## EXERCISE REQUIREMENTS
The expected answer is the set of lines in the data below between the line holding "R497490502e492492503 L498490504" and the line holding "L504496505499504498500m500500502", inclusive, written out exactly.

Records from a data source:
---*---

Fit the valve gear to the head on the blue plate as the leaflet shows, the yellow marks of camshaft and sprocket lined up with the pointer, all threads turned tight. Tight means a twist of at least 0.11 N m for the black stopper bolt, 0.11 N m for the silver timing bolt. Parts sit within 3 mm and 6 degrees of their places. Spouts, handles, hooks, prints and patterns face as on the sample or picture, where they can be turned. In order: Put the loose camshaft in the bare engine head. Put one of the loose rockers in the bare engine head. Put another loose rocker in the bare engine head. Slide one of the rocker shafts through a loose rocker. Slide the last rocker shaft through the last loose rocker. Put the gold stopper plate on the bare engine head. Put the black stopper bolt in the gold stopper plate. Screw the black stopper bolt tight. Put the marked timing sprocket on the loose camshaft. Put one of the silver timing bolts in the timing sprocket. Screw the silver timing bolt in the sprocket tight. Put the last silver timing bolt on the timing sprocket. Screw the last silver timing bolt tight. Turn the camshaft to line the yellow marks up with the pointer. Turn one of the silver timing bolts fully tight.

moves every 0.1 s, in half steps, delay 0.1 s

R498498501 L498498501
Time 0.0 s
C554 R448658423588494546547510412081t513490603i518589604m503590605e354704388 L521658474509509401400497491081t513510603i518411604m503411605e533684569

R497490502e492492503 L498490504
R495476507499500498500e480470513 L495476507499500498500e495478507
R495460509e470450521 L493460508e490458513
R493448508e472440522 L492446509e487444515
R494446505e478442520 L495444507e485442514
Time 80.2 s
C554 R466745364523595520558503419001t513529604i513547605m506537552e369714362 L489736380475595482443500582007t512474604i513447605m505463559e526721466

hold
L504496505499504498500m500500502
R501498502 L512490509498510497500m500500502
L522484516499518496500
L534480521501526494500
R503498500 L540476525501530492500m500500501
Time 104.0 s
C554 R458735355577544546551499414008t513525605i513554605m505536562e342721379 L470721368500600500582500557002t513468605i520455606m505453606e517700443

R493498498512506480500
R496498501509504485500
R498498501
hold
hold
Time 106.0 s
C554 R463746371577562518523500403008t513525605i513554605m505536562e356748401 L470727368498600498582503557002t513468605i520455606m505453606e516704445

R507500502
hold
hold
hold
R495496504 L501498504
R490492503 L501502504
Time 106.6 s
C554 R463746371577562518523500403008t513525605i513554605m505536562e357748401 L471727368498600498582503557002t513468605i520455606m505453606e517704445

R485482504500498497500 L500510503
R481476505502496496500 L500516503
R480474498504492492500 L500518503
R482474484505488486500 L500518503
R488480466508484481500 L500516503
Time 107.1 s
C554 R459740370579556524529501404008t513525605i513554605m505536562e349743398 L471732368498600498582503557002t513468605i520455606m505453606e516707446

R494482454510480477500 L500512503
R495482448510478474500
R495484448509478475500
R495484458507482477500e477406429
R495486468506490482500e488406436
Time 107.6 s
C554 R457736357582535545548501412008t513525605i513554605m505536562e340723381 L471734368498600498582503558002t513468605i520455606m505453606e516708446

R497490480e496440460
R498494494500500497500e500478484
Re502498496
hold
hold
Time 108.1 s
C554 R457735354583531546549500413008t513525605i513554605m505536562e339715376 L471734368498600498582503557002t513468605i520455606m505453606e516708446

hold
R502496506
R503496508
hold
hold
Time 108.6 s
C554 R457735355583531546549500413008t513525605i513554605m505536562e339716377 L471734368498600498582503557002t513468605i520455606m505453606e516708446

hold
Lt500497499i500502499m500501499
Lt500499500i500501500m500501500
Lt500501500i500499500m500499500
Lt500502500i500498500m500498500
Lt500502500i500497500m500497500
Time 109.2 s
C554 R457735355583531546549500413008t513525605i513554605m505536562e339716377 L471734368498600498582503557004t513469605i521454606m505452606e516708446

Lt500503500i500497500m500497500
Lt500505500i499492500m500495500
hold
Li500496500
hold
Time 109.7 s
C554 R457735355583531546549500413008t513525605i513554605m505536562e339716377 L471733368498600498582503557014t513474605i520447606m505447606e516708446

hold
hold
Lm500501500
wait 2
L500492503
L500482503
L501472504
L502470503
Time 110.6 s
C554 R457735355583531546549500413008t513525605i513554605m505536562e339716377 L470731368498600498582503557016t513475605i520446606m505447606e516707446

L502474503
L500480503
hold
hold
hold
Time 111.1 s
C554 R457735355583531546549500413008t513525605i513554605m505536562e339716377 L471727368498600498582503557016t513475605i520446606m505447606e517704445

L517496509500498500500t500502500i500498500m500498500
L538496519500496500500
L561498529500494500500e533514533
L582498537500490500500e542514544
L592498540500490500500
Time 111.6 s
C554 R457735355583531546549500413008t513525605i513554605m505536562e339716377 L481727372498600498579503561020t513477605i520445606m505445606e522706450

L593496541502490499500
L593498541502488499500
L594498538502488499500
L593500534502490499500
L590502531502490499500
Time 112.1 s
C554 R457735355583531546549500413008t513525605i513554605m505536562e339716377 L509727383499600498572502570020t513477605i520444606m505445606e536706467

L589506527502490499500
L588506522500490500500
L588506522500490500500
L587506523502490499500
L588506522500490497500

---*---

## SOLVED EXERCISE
R497490502e492492503 L498490504
R495476507499500498500e480470513 L495476507499500498500e495478507
R495460509e470450521 L493460508e490458513
R493448508e472440522 L492446509e487444515
R494446505e478442520 L495444507e485442514
Time 80.2 s
C554 R466745364523595520558503419001t513529604i513547605m506537552e369714362 L489736380475595482443500582007t512474604i513447605m505463559e526721466

hold
L504496505499504498500m500500502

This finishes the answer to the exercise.